He asked AI to count carbs 27000 times. It couldn't give the same answer twice
Task feasibility: carbs from photos
- Many argue the problem is fundamentally under‑specified: photons don’t reveal hidden ingredients, portion density, added oils, or internal contents.
- Examples: identical-looking foods can differ massively in calories; even carbs can vary with bread type, fillers, sauces.
- Others counter that for carbs specifically, typical foods (e.g., a plain white-bread cheese sandwich) allow a rough, consistent human estimate using prior knowledge.
LLM behavior: randomness and limitations
- Commenters note LLMs are probabilistic next-token predictors; repeated queries yield varied answers, even at low temperature.
- Some highlight that even with temperature near 0 and same prompt, hardware, backend changes, and model design can still cause nondeterminism.

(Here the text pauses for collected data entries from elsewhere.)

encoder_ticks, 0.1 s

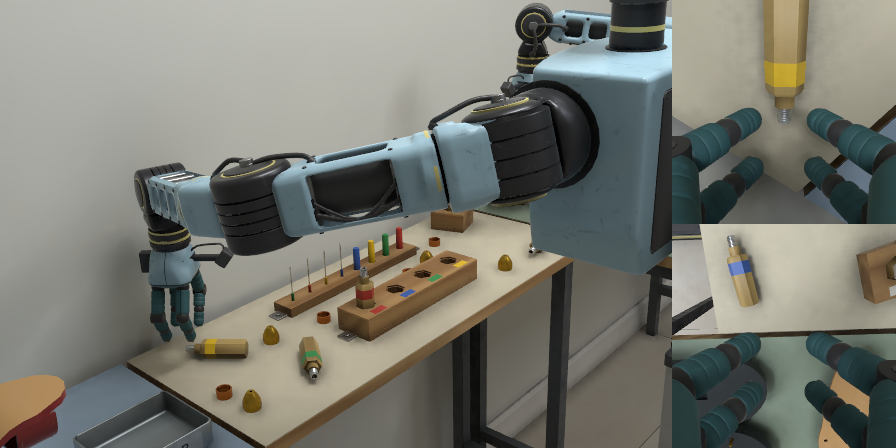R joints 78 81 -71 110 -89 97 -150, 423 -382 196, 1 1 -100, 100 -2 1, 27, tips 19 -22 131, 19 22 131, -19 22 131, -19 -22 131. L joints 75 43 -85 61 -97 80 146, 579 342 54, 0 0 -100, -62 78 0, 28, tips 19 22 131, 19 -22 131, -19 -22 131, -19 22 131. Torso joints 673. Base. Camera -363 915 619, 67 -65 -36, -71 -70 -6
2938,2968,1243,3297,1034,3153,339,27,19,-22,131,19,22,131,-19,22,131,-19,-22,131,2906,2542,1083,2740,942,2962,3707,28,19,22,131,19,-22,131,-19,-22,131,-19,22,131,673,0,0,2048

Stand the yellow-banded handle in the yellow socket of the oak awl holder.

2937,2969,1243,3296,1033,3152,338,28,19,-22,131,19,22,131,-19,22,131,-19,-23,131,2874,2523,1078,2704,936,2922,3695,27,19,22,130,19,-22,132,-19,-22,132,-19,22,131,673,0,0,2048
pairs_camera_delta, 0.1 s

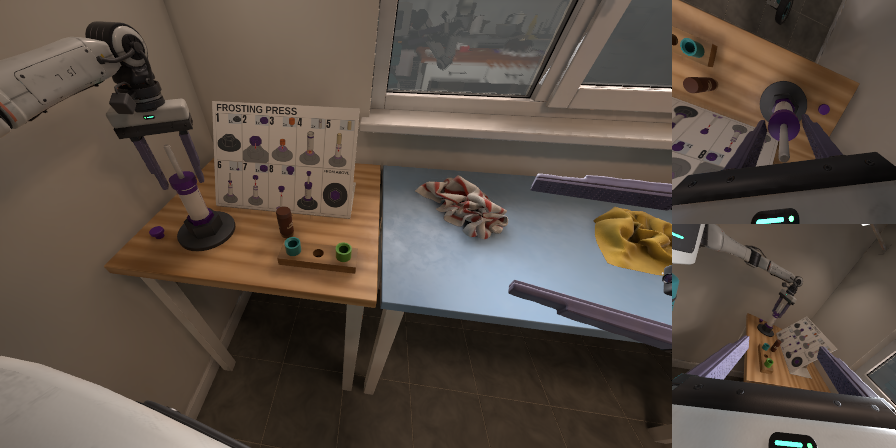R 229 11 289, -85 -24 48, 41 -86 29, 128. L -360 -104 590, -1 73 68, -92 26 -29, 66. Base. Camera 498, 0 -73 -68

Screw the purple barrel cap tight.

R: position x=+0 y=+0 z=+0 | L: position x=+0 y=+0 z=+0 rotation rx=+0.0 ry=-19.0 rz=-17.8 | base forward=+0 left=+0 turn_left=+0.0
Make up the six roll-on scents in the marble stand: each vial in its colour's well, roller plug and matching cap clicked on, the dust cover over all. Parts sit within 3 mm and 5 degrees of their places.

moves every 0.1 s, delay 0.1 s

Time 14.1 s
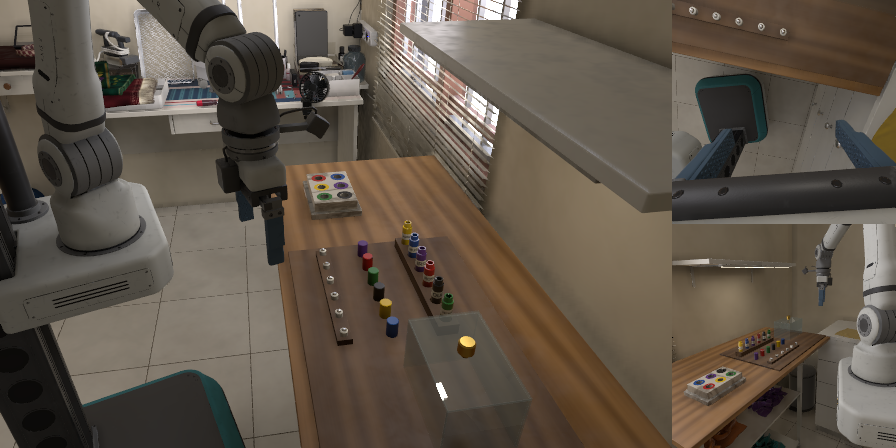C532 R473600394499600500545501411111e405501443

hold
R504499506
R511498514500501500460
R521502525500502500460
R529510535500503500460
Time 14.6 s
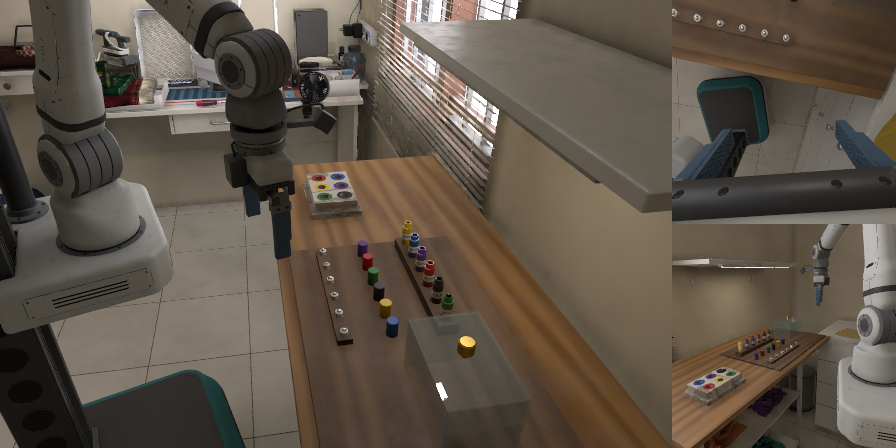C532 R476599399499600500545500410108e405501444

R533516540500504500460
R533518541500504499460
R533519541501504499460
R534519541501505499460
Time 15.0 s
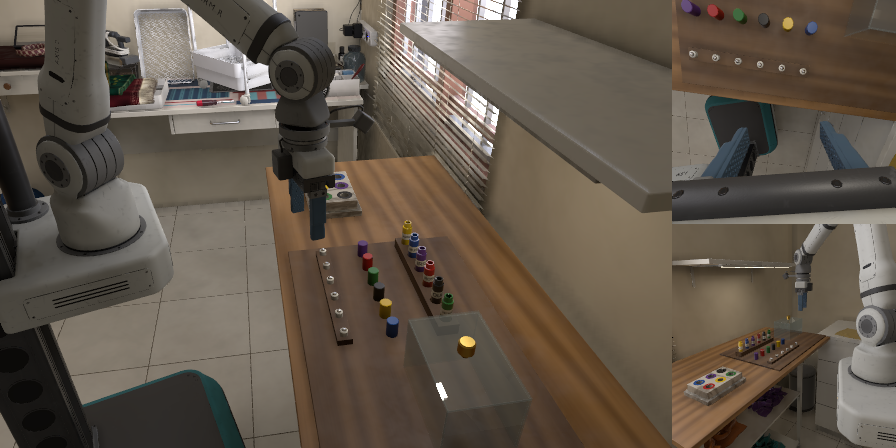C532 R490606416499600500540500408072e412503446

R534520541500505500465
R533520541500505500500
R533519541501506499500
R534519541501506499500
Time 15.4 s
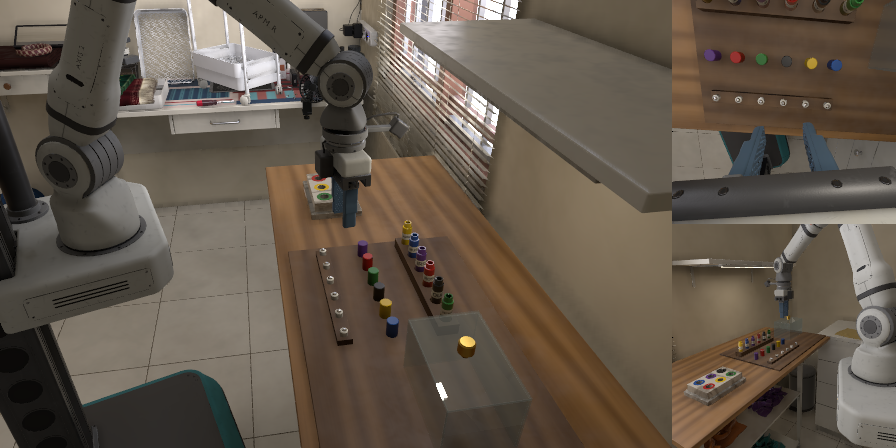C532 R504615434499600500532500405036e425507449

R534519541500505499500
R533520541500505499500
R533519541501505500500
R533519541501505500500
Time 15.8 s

- Models also struggle to quantify their own confidence; numeric “confidence scores” often don’t reflect actual uncertainty.
Medical and ethical concerns
- Strong agreement that using generic LLMs as autonomous insulin-dosing calculators is dangerous.
- AI carb-counting features in diabetes tools and commercial apps are seen as potentially harmful or fraudulent, especially when marketed as accurate.
- Several insist the correct response from an AI here should be “I can’t tell” or a clearly caveated rough range, not a precise-seeming guess.
Critiques of the study and article
- Some see the result as “water is wet”: obvious to anyone technical; they view the article as clickbaity or shallow.
- Others defend it as an important quantitative demonstration for non-technical diabetics and policymakers, especially since prompts were taken from real insulin-related software.
- A few say the more interesting baseline would be human estimates or existing commercial apps, not just raw frontier models.
Better approaches and practical use cases
- Suggested improvements: include text descriptions, approximate weights, labels, barcodes, or Bluetooth scales; use specialized vision models plus nutrition databases.
- Some report success using LLMs to log food when they provide exact ingredients and weights, with AI mainly doing aggregation and lookups.
- Consensus: image-only carb estimation should be treated as rough guidance at best, not as a medical-grade input.
Public understanding and AI marketing
- Many blame aggressive “AI can do anything” marketing and sci‑fi imagery for users treating LLMs as oracles.
- Calls for better AI literacy in schools and clearer vendor messaging about limitations and appropriate use cases.